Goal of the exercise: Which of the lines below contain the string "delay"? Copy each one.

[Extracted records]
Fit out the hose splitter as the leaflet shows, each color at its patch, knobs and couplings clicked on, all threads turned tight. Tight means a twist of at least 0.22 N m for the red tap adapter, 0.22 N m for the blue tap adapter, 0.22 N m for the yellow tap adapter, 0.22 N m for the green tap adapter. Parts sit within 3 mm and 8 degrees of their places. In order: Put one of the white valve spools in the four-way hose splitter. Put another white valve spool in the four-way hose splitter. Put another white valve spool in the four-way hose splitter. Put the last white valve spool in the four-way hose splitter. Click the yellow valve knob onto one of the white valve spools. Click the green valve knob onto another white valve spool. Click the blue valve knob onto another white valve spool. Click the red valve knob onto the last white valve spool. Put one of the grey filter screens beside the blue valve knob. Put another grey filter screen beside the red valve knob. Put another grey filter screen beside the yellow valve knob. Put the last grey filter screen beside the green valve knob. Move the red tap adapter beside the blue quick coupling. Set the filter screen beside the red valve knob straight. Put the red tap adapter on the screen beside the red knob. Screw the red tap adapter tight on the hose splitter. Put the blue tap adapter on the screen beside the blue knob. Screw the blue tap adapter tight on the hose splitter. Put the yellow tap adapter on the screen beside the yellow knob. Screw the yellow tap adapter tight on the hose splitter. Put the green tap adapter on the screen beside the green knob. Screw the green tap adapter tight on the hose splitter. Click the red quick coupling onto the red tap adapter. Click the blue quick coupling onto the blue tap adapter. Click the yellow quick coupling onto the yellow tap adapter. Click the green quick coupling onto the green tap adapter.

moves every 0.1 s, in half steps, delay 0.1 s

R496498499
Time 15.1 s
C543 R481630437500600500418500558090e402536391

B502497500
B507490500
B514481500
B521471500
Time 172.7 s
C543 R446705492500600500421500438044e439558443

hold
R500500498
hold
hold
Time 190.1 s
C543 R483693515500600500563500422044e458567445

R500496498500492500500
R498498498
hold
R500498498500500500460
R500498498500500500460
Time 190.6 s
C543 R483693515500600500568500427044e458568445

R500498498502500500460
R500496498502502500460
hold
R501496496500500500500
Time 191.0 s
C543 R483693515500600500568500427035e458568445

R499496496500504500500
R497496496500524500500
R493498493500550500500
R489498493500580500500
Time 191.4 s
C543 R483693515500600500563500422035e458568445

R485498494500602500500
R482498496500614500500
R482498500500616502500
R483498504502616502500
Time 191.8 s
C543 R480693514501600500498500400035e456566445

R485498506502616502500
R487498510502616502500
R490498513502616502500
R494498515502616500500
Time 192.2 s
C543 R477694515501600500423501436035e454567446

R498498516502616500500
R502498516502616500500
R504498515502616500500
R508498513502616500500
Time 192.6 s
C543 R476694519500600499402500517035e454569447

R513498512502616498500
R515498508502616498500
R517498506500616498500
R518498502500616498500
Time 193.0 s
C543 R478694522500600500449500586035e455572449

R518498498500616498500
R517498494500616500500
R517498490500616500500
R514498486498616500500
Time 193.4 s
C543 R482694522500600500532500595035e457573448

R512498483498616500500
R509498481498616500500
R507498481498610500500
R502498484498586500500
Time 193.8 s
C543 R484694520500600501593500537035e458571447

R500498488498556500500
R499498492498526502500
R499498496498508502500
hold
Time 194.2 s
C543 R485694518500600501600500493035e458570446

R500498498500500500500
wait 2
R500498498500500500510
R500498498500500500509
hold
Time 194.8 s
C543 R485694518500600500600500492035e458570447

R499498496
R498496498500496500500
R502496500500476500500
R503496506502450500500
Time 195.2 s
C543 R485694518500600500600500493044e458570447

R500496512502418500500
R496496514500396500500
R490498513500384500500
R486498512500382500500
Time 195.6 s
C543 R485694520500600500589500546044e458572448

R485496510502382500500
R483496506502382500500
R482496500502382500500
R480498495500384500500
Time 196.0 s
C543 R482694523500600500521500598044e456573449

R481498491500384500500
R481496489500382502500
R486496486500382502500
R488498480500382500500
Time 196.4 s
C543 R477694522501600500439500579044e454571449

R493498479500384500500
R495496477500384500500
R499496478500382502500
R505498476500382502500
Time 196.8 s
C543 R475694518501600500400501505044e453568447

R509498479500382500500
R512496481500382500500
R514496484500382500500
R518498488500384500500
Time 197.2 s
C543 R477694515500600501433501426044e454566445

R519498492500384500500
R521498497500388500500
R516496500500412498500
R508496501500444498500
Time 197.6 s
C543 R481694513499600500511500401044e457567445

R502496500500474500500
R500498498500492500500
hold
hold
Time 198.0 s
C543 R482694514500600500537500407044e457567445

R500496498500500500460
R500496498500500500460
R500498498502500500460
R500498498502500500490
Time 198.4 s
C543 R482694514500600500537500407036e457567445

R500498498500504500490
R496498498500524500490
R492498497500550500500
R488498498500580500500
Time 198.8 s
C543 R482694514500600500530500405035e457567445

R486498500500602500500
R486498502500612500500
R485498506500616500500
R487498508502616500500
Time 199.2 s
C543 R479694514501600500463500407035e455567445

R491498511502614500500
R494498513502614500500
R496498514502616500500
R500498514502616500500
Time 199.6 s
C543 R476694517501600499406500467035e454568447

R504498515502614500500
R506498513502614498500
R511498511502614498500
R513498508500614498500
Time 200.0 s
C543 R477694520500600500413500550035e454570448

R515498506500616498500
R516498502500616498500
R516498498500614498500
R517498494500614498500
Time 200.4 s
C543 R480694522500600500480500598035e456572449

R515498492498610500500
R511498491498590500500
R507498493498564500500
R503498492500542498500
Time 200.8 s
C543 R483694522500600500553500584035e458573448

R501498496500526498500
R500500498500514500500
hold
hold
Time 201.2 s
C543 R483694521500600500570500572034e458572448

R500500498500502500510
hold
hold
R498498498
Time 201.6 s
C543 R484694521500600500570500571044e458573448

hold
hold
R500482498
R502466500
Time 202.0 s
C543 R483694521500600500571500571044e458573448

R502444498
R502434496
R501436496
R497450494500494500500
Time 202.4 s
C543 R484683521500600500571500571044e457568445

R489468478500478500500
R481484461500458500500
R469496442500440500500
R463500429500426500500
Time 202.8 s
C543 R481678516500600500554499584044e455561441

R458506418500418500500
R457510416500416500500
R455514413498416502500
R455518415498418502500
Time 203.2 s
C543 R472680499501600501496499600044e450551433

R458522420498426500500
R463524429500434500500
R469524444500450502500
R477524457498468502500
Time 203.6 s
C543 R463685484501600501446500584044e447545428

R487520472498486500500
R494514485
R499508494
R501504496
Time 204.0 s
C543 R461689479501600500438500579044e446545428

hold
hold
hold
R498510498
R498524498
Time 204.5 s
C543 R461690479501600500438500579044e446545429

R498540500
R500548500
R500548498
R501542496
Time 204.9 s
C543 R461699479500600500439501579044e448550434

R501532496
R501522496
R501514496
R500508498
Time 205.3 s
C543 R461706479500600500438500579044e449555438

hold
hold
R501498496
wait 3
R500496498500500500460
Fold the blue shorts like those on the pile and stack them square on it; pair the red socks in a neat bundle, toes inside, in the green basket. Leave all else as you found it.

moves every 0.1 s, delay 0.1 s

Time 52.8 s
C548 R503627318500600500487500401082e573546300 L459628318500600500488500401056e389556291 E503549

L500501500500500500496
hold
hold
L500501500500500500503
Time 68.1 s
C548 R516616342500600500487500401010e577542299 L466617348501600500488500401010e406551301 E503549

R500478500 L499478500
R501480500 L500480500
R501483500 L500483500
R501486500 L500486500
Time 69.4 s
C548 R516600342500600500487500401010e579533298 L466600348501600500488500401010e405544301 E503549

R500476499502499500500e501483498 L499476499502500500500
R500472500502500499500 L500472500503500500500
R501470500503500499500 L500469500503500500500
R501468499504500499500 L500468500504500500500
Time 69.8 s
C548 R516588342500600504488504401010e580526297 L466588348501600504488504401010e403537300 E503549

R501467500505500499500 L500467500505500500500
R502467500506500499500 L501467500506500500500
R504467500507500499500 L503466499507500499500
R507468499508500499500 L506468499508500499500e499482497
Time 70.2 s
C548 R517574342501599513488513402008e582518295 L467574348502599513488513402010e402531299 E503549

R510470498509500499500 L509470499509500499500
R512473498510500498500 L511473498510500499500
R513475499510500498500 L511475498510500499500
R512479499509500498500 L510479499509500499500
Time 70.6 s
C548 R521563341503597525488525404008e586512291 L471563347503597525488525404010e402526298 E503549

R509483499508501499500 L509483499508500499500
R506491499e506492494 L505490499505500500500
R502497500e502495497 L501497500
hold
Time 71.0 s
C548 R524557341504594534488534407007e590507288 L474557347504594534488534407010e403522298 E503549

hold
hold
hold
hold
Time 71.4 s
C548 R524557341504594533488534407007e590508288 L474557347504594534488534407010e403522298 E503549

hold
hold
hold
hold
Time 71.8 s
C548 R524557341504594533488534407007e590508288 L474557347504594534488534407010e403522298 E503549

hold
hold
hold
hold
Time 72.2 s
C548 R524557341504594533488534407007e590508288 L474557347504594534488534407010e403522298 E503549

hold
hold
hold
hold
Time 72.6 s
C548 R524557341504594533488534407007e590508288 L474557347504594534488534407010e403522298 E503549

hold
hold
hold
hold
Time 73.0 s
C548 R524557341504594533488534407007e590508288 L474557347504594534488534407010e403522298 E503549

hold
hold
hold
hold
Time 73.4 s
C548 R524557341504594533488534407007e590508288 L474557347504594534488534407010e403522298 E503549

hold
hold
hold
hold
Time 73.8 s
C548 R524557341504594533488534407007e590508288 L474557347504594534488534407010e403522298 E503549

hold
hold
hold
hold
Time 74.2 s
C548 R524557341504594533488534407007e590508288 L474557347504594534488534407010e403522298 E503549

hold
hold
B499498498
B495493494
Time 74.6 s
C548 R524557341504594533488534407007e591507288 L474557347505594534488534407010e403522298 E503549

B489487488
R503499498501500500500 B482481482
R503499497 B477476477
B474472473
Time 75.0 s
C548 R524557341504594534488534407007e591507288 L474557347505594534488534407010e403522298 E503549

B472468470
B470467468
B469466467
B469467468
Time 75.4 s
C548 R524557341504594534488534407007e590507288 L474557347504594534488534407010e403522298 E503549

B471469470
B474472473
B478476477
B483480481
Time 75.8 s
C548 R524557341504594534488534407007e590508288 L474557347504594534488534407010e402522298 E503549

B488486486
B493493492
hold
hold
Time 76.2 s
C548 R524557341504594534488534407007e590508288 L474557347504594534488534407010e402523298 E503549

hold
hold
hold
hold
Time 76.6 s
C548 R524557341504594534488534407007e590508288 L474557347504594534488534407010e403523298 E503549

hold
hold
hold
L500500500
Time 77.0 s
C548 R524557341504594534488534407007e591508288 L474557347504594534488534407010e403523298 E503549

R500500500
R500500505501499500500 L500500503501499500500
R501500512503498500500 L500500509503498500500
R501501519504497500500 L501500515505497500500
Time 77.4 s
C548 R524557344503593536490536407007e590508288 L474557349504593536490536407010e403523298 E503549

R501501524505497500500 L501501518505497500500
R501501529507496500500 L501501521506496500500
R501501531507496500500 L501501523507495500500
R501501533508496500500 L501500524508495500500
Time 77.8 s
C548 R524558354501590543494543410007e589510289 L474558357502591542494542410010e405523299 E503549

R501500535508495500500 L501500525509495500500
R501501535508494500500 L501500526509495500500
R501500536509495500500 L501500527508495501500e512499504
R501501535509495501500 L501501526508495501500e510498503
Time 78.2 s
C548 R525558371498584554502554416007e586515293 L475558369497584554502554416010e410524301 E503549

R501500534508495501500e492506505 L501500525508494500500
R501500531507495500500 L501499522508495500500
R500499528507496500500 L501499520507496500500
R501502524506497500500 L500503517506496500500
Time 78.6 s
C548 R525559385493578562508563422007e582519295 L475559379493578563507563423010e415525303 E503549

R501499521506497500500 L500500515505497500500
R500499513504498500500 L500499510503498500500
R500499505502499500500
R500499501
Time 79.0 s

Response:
moves every 0.1 s, in half steps, delay 0.1 s
moves every 0.1 s, delay 0.1 s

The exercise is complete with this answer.